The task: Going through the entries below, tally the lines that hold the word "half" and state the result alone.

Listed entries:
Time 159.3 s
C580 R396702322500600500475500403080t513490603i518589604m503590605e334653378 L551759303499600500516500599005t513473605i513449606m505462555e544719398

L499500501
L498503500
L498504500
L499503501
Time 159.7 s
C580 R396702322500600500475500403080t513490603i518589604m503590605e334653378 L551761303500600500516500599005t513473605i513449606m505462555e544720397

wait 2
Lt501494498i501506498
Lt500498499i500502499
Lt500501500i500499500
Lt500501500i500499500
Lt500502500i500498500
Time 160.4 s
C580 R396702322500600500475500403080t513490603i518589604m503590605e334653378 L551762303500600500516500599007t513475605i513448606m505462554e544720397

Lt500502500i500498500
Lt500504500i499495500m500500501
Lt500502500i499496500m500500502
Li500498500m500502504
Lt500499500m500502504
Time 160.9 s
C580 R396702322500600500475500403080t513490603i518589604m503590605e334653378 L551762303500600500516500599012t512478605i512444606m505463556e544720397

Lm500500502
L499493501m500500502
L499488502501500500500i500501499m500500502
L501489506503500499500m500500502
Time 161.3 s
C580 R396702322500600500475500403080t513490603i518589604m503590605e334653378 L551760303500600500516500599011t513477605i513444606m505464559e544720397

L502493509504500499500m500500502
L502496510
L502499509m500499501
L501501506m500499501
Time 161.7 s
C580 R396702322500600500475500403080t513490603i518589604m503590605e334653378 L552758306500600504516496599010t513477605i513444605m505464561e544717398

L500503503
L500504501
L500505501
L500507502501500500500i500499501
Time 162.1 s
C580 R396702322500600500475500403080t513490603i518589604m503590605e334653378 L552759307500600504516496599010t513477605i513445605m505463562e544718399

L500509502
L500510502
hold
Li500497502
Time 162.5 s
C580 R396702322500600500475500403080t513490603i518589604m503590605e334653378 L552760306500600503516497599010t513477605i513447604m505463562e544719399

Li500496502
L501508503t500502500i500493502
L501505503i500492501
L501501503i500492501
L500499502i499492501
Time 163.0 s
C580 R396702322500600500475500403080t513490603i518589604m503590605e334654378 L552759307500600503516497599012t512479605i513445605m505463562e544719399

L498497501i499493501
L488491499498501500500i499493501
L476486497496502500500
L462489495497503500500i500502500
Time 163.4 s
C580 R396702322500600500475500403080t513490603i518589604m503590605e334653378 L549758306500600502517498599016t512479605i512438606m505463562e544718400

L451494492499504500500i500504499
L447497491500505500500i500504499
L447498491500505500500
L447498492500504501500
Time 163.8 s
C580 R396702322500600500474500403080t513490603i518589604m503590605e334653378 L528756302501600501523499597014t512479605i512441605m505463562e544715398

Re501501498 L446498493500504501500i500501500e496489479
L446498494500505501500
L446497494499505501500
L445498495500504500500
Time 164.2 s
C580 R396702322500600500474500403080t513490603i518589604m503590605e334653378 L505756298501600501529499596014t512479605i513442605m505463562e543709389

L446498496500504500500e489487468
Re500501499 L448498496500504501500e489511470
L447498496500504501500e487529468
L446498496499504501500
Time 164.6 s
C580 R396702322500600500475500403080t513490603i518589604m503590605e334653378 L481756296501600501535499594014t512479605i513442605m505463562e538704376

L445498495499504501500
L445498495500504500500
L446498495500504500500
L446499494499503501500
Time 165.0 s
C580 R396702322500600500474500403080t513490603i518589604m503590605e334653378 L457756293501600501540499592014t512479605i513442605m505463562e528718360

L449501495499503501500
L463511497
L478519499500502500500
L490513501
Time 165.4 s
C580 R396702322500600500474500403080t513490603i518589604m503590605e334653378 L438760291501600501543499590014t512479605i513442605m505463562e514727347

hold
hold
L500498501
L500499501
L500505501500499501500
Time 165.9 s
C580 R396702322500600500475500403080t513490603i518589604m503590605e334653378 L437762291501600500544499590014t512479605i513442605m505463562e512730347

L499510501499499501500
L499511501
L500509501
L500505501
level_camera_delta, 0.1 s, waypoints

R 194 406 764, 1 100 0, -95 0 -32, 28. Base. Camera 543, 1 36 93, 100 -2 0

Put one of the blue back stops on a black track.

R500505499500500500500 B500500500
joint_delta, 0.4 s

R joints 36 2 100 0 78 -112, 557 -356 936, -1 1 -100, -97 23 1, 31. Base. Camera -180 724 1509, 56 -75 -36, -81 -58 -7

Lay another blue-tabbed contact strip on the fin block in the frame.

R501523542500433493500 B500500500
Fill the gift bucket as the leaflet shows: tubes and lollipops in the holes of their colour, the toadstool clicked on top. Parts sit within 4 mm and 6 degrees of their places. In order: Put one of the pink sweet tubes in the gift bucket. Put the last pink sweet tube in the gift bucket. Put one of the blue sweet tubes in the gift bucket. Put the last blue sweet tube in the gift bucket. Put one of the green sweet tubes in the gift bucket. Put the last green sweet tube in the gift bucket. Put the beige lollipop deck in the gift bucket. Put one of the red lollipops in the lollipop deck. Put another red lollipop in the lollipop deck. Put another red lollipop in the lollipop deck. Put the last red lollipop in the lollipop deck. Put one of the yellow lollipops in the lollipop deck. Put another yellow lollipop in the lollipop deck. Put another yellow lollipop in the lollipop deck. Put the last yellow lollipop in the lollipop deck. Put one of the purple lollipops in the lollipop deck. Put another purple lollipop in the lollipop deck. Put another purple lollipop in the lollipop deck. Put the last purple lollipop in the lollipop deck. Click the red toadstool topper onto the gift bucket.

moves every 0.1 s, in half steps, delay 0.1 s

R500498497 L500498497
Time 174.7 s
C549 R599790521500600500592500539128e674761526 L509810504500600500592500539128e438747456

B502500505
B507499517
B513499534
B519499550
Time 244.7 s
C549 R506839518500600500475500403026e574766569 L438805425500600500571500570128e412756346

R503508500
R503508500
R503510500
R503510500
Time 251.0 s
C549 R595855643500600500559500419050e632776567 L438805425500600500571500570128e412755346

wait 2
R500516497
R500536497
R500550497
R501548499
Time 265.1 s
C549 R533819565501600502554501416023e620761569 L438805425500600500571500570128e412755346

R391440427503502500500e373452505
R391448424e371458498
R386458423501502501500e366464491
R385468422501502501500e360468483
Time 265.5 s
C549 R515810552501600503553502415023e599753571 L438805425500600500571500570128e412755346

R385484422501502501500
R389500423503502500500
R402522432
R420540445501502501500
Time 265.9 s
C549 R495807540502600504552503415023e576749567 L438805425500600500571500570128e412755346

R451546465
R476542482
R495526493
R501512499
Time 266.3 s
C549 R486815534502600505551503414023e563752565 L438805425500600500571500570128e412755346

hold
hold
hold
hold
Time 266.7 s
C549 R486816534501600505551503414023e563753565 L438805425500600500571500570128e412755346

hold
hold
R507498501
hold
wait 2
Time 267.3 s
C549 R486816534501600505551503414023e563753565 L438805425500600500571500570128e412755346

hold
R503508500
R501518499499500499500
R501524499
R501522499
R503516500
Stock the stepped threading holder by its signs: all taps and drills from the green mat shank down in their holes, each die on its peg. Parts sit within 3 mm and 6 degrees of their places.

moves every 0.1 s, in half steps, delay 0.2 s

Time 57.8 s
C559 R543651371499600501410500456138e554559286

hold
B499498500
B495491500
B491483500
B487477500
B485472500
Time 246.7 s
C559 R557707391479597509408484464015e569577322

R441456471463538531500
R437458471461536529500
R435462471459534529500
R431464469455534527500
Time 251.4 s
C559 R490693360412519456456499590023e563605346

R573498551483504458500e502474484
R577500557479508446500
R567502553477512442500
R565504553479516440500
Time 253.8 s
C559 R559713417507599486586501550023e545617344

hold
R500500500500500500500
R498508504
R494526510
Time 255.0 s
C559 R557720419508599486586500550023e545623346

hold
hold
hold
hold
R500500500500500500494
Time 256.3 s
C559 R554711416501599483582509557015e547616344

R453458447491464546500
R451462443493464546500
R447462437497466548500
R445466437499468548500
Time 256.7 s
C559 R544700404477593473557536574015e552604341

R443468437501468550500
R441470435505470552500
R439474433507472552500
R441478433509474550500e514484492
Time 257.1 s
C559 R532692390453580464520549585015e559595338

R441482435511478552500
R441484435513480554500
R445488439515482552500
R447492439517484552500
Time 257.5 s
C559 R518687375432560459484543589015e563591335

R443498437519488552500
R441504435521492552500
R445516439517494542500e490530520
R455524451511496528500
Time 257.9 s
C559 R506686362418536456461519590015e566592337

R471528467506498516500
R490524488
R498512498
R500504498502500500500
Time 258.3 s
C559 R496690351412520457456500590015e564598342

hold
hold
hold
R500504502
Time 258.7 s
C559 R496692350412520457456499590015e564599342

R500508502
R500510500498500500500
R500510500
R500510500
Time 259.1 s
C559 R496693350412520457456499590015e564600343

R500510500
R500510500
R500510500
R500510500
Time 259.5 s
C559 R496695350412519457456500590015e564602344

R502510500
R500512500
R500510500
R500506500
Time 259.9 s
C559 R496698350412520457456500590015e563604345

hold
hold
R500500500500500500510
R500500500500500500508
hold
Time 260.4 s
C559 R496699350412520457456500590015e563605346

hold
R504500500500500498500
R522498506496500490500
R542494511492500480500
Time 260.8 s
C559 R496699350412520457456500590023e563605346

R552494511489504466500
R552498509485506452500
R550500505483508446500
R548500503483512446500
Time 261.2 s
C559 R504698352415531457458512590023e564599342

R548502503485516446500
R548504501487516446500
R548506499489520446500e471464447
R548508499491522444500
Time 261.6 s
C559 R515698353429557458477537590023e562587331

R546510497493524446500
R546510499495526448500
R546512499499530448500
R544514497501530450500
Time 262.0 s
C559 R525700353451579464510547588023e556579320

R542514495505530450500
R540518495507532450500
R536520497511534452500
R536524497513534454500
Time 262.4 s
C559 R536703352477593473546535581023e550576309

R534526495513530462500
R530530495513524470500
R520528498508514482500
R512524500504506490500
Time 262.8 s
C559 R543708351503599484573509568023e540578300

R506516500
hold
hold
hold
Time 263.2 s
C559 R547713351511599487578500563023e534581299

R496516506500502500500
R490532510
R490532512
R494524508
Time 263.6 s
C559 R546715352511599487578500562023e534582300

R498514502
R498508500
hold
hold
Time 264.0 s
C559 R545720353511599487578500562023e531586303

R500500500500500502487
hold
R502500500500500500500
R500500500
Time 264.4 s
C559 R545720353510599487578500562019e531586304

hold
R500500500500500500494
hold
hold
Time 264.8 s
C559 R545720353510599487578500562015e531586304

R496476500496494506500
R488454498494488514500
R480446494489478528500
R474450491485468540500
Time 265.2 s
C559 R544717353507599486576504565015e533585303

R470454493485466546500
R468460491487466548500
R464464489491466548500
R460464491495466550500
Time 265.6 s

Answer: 2